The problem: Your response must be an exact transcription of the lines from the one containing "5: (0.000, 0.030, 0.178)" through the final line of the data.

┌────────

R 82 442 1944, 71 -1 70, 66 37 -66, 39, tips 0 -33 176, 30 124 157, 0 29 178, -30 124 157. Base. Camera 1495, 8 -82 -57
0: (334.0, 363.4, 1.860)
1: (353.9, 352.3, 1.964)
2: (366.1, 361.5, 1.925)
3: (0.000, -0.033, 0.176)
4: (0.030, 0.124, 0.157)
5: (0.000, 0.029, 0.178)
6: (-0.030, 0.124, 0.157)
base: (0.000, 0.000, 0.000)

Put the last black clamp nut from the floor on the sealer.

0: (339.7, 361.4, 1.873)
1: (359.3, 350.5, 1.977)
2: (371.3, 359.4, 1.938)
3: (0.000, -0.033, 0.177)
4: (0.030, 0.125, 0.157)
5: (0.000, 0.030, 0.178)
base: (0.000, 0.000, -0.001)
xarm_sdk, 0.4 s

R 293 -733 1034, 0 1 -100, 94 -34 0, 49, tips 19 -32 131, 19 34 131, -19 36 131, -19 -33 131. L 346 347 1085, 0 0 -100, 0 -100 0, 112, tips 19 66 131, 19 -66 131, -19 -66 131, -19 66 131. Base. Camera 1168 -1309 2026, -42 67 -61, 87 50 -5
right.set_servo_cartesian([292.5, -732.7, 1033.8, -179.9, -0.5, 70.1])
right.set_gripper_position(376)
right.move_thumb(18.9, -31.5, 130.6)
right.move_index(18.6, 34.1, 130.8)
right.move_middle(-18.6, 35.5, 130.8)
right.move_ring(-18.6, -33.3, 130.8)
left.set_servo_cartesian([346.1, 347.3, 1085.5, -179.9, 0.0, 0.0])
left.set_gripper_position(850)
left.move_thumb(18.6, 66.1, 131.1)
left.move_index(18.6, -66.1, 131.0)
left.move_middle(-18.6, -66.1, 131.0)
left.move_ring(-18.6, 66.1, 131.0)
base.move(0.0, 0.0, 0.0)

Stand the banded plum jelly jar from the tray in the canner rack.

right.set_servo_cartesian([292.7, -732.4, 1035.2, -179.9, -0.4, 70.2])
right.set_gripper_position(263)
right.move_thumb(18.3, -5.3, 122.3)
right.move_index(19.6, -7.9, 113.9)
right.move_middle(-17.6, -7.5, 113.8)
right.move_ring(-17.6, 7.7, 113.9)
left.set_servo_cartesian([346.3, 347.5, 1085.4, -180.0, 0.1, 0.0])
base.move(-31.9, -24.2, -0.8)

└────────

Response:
5: (0.000, 0.030, 0.178)
base: (0.000, 0.000, -0.001)
xarm_sdk, 0.4 s

R 293 -733 1034, 0 1 -100, 94 -34 0, 49, tips 19 -32 131, 19 34 131, -19 36 131, -19 -33 131. L 346 347 1085, 0 0 -100, 0 -100 0, 112, tips 19 66 131, 19 -66 131, -19 -66 131, -19 66 131. Base. Camera 1168 -1309 2026, -42 67 -61, 87 50 -5
right.set_servo_cartesian([292.5, -732.7, 1033.8, -179.9, -0.5, 70.1])
right.set_gripper_position(376)
right.move_thumb(18.9, -31.5, 130.6)
right.move_index(18.6, 34.1, 130.8)
right.move_middle(-18.6, 35.5, 130.8)
right.move_ring(-18.6, -33.3, 130.8)
left.set_servo_cartesian([346.1, 347.3, 1085.5, -179.9, 0.0, 0.0])
left.set_gripper_position(850)
left.move_thumb(18.6, 66.1, 131.1)
left.move_index(18.6, -66.1, 131.0)
left.move_middle(-18.6, -66.1, 131.0)
left.move_ring(-18.6, 66.1, 131.0)
base.move(0.0, 0.0, 0.0)

Stand the banded plum jelly jar from the tray in the canner rack.

right.set_servo_cartesian([292.7, -732.4, 1035.2, -179.9, -0.4, 70.2])
right.set_gripper_position(263)
right.move_thumb(18.3, -5.3, 122.3)
right.move_index(19.6, -7.9, 113.9)
right.move_middle(-17.6, -7.5, 113.8)
right.move_ring(-17.6, 7.7, 113.9)
left.set_servo_cartesian([346.3, 347.5, 1085.4, -180.0, 0.1, 0.0])
base.move(-31.9, -24.2, -0.8)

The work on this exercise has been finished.